Follow GitHub Link headers with Bash

11 May 2020 in Tech

When working with the GitHub API, data may be returned across multiple pages of results. This is communicated using a Link header, with rel="next". There are libraries available to help work with this header, but if you’re writing a shell script then it’s not as easy as it could be.

If you’re looking for an example script, here’s one that fetches multiple pages of pull requests and outputs them to the terminal:

bash
PULLS=""
URL="https://api.github.com/repos/:owner/:repo/pulls?per_page=100"
while [ "$URL" ]; do
RESP=$(curl -i -Ss -H "Authorization: token $GITHUB_TOKEN" "$URL")
HEADERS=$(echo "$RESP" | sed '/^\r$/q')
URL=$(echo "$HEADERS" | sed -n -E 's/Link:.*<(.*?)>; rel="next".*/\1/p')
PULLS="$PULLS $(echo "$RESP" | sed '1,/^\r$/d')"
done
echo $PULLS

Be careful! Each page is a list of objects, so $PULLS won’t be valid JSON. Thankfully, jq can process this format just fine as it works with streaming data

Make a HTTP request:

bash
RESPONSE=$(curl -i -Ss -H "Authorization: token $GITHUB_TOKEN" "$URL")

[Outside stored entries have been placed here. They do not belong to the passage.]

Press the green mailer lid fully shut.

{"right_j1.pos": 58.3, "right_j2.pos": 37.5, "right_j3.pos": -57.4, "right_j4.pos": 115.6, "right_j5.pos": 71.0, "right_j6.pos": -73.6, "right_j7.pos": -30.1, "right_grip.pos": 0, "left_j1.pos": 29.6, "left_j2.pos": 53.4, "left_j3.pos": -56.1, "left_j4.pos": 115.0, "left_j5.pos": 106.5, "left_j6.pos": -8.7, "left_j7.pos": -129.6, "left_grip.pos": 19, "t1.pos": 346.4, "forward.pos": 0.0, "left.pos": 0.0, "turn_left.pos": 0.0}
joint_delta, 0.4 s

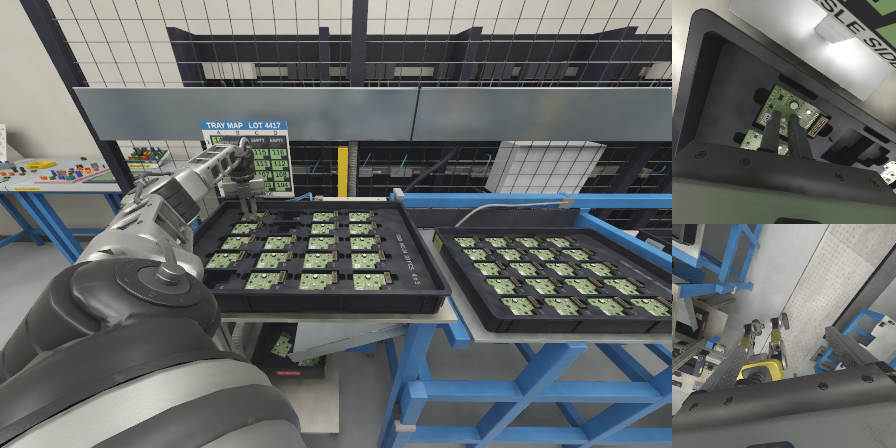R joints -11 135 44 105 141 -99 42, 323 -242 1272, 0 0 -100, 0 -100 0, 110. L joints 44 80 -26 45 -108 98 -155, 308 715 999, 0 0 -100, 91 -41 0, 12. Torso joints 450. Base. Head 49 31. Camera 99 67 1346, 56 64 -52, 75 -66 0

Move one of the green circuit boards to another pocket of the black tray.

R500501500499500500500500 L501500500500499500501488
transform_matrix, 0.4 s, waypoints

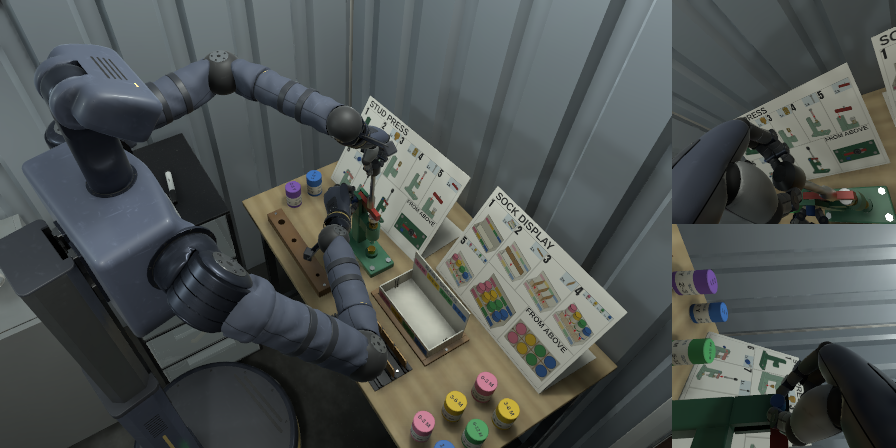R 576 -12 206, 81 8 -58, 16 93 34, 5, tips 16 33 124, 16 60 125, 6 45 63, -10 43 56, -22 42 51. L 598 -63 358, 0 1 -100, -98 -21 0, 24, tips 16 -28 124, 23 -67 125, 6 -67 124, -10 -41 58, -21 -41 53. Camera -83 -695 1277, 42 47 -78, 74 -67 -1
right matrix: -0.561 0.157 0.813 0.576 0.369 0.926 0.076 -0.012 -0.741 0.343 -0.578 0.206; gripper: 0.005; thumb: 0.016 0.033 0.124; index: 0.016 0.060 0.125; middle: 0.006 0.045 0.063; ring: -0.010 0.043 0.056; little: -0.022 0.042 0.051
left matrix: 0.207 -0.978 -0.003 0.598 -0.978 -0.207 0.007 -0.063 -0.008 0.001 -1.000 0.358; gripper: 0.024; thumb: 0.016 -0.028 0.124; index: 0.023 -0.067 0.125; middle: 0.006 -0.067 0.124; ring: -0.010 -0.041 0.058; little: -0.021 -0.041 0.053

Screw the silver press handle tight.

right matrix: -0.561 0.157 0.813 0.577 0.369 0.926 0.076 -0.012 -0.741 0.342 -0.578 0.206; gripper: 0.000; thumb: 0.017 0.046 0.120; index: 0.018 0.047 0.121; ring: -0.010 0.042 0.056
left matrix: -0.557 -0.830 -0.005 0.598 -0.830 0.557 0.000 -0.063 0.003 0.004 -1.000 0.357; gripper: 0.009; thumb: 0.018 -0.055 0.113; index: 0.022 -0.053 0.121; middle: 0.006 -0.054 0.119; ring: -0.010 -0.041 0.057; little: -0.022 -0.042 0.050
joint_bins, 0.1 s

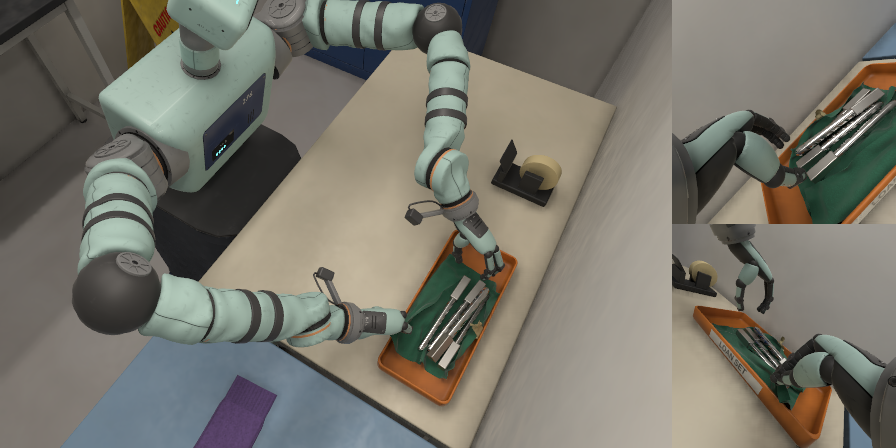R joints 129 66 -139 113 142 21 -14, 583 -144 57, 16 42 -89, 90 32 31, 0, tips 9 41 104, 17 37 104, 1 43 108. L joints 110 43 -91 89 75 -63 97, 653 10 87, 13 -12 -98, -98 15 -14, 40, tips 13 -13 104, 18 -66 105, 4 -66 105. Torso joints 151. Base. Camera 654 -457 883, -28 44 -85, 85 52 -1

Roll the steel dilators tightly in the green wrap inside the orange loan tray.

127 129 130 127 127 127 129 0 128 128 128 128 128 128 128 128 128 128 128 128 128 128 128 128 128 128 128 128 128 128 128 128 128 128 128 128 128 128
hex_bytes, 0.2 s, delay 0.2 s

Extract just the HTTP Headers:

bash
echo $RESPONSE | sed '/^\r$/q'

Extract the rel="next" link:

bash
echo $RESPONSE | sed -n -E 's/Link:.*<(.*?)>; rel="next".*/\1/p')

Extract just the response body:

bash
echo $RESPONSE | sed '1,/^\r$/d')

How it works

There are a lot of cool tricks in the script above - let’s take them one at a time.

bash
while [ "$URL" ]; do

This script works due to the fact that $URL will be empty if there’s no rel="next" link header. We set the default URL to the first page, and if they all fit on a single page the loop will only execute once.

bash
curl -i

We use curl to fetch the data from the API. Using the -i flag adds the response headers in addition to the JSON payload returned

bash
sed '/^\r$/q'

This sed command runs until it finds a line that matches the supplied pattern, then stops processing the input (q means quit). By specifying ^\r$ as the match pattern it will stop executing as soon as it finds an empty line, signifying the end of the HTTP headers.

This means that once you run HEADERS=$(echo "$RESP" | sed '/^\r$/q'), the variable $HEADERS will contain only the HTTP headers for the response

bash
sed -n -E 's/Link:.*<(.*?)>; rel="next".*/\1/p'

Now that we’ve got the headers, we can use sed once again to extract the rel="next" link from the $HEADERS string. It looks for a line starting with Link:, then anything until it finds a string contained between < and >. It captures the matching pattern using parenthesis, but only if the next characters are rel="next". Finally, it returns only the value of the matching group using \1.

bash
URL=$(echo "$HEADERS" | sed -n -E 's/Link:.*<(.*?)>; rel="next".*/\1/p'

If there is a rel="next" link available, it’ll populate $URL and the loop will run again, fetching the next page. If not, it’ll be empty and the loop will stop executing.

bash
sed '1,/^\r$/d'

Finally, we need the JSON response without the headers. sed comes to the rescue, this time using the d (delete) modifier. This command says start at line 1, search until you find an empty line and then delete everything between those lines, returning the remaining content. This allows us to extract the response body without the HTTP headers.